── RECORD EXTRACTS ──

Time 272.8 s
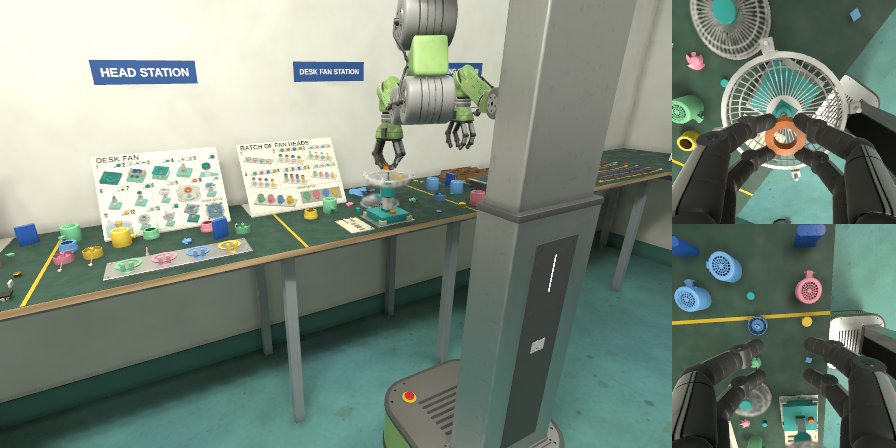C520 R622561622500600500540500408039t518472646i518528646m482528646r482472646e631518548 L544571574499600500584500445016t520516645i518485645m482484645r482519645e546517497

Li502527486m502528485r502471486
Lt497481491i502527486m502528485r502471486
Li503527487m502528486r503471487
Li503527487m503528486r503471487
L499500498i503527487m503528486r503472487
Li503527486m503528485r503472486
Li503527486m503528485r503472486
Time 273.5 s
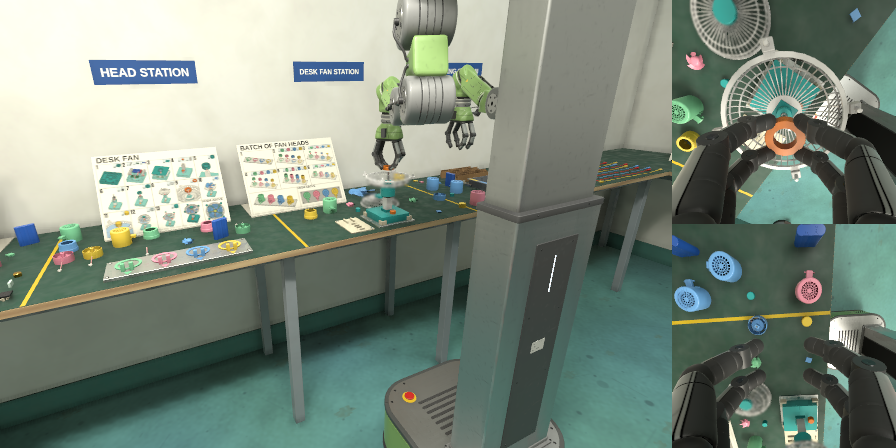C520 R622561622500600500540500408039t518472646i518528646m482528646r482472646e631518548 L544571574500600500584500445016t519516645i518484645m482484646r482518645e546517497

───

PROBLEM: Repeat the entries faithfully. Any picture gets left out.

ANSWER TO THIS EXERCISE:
Time 272.8 s
C520 R622561622500600500540500408039t518472646i518528646m482528646r482472646e631518548 L544571574499600500584500445016t520516645i518485645m482484645r482519645e546517497

Li502527486m502528485r502471486
Lt497481491i502527486m502528485r502471486
Li503527487m502528486r503471487
Li503527487m503528486r503471487
L499500498i503527487m503528486r503472487
Li503527486m503528485r503472486
Li503527486m503528485r503472486
Time 273.5 s
C520 R622561622500600500540500408039t518472646i518528646m482528646r482472646e631518548 L544571574500600500584500445016t519516645i518484645m482484646r482518645e546517497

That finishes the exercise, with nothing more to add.